Twenty-five percent of our residents are Arabs with American backgrounds and seventy-five percent are Americans with no connections to Arabs or Syria.”

Ramtha2 Jordanian medical volunteers assist Syrian patients.

 Tisneem Mbydeen—Sixth-year Jordanian medical student, working in psycho-social clinic

“From the psycho-social side, you’re getting PTSD, anxiety, trauma from losing family members. People are also severely financially disabled so they’re worried about this—you find the full spectrum of issues.

This may be surprising given the socio-economic status of people, but they recognize that psycho-sociology is an important part of their health, especially people from the rural areas. You find that this is one of the first things that they ask for. Some people come here just for that support.

Many women have lost their husbands or have been abandoned.

People are in desperate need of everything. So providing them medicine for their chronic diseases like hypertension, diabetes, etc, is hugely important.”

Mouawia Nachawi—Syrian volunteer, translator 

“The organization has the experience now because it began three years ago. The doctors know what the patients need, what medicines they need to bring. That said, they still have problems. Even today they told me that the airport security took six bags of medicines…because the medicines came from the US.

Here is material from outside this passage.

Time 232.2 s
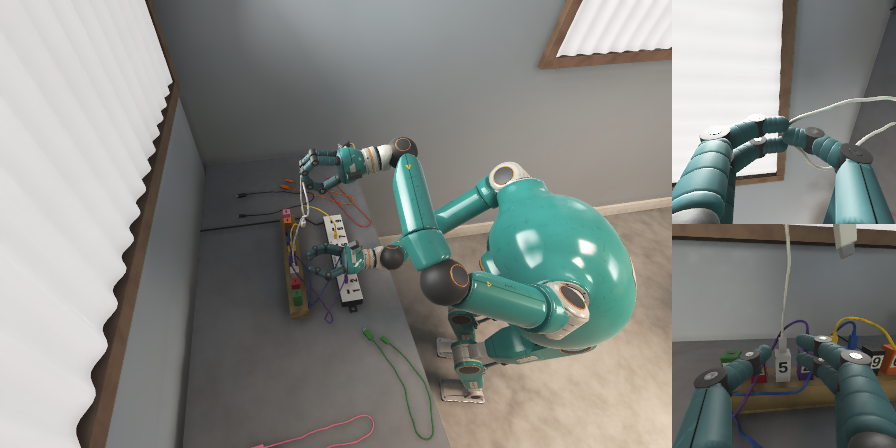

The patients don’t care about whose treating them or from where the medicine comes.

Many of the patients think that they need to take with them the medicine now, even if they’re not sick at the moment, because they know they’ll need it later.

When you see injured people who can’t talk, who can’t see, I’ve seen things I don’t want to see—in one case, half the head was gone.”

Syrian male patient—asked to remain anonymous

“[I came today] primarily because of the experience of the physicians and the speed of access to medical services because of many doctors and good organization. On other days [when I go to a medical clinic] I may wait the entire day and still not see a doctor.”

Ramtha3 Dr. Humam Akbik distributes snacks to Syrian children.

Syrian female patient—45 years old, asked to remain anonymous

“For me the important thing [about today’s clinic as opposed to others] is its ability to see a large number of patients on the same day because there are so many doctors [in one place] and of all kinds of specialties.”